First Gen Corp. applied for a 25-year permit to operate and maintain (POM) its liquefied natural gas (LNG) terminal in Batangas City with the Department of Energy.
First Gen subsidiary FGEN LNG Corp. owns and operates an interim offshore terminal (IOT) project in partnership with Tokyo Gas of Japan.
“First Gen has applied already for POM. We have already inspected, including DENR, and at least everything is clear and, they are in fact applying for 25 years, so they are confident,” DOE director for oil industry management bureau Rino Abad said.
The company disclosed to the Philippine Stock Exchange that its LNG terminal already generated revenues from its pre-commercial operations and terminal fees.
FGEN LNG completed the commissioning activities as of end-September 2024. It generated revenues amounting to P3.567 billion mainly from terminal fees charged to the natural gas power plants for the transport, storage and regasification of LNG in the first nine months of 2024.

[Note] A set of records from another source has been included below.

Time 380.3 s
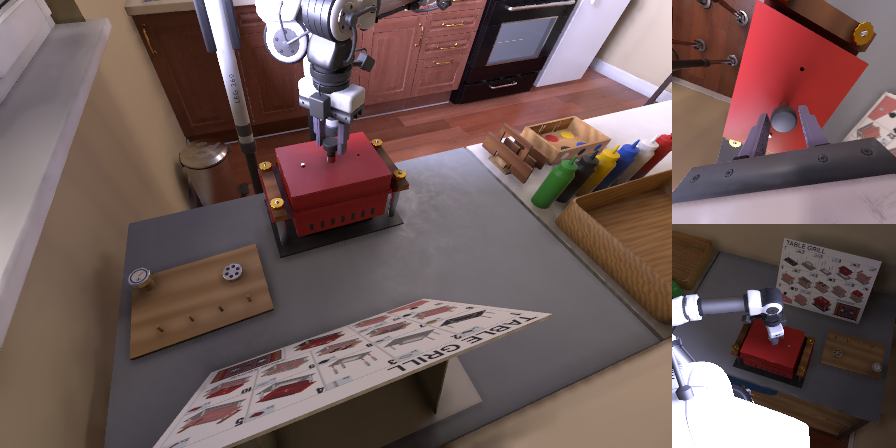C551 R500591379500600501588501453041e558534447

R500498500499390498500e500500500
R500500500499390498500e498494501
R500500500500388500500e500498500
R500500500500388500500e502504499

LNG’s income contribution to First Gen increased to $1 million in the first nine months of 2024 from a net loss of $1.9 million in the same period last year, mainly due to the terminal fees billed to the natural gas plants and towage fees
FGEN LNG, however, posted a net loss of P163.7 million during the period, an increase of P4.5 million, or 2.8 percent, from P159.2-million operating loss in the same period in 2023 due to recognition of foreign exchange losses (reversal from foreign exchange gains last year) and higher provision for income taxes.
First Gen is one of the biggest independent power producers and the leading gas power generation company in the Philippines with about 2,000 megawatts in operating gas assets out of its total 3,668 MW installed capacity.
Its energy portfolio consists of clean and indigenous fuels such as natural gas, geothermal energy from steam, hydroelectric, wind and solar power.
First Gen set a target to grow its portfolio to 13,000 MW by 2030.